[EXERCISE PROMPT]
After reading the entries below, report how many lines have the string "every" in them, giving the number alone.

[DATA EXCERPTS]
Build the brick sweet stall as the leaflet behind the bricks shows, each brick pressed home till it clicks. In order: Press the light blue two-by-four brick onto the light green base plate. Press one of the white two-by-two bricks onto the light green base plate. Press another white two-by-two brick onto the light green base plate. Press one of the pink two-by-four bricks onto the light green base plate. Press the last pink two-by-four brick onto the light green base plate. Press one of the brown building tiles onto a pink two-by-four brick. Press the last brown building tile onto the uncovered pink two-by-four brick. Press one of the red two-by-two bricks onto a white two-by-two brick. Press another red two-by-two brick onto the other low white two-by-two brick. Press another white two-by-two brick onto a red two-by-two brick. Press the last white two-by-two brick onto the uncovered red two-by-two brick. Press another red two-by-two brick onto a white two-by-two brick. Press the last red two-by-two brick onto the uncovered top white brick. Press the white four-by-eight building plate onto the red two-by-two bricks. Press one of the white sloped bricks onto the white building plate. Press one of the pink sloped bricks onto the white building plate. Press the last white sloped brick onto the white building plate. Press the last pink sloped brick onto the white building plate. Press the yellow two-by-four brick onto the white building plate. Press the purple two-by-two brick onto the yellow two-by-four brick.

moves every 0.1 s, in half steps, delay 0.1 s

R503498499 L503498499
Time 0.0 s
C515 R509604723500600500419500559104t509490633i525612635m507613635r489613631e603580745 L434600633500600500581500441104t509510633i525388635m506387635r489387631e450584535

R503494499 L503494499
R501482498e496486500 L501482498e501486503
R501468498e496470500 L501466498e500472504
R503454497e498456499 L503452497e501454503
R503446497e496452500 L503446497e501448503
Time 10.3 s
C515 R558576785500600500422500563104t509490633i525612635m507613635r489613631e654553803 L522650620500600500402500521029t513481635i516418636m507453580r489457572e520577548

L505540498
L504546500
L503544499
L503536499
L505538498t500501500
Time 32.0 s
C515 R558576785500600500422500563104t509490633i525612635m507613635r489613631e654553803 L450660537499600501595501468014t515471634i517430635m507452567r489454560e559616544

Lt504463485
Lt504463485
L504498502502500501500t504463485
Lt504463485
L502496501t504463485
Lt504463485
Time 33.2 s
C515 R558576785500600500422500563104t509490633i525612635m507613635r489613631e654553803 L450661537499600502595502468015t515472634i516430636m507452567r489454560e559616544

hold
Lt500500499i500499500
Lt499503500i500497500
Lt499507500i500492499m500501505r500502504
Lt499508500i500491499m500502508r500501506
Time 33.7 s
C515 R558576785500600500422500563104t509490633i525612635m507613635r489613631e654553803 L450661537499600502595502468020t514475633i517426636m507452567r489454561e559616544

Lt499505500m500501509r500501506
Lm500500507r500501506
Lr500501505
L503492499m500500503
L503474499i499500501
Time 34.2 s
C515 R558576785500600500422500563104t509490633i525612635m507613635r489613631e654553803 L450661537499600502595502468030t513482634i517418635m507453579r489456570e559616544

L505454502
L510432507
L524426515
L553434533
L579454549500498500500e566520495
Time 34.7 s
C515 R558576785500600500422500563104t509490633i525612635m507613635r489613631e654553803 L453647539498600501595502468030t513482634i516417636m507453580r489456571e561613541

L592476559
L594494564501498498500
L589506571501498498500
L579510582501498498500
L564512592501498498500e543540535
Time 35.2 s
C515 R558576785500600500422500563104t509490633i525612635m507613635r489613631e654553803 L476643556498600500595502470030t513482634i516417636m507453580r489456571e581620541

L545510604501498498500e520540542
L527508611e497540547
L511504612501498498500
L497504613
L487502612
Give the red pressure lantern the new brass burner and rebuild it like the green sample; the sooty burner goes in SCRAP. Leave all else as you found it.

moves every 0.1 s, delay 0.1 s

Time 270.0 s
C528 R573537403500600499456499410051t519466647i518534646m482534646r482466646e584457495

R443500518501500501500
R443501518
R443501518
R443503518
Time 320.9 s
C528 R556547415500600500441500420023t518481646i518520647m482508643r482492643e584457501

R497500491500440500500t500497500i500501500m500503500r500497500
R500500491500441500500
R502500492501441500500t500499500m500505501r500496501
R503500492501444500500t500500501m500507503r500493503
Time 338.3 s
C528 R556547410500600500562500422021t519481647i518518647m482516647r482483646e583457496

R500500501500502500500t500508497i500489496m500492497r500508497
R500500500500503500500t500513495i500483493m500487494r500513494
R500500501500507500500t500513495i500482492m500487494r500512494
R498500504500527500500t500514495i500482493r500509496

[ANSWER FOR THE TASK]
2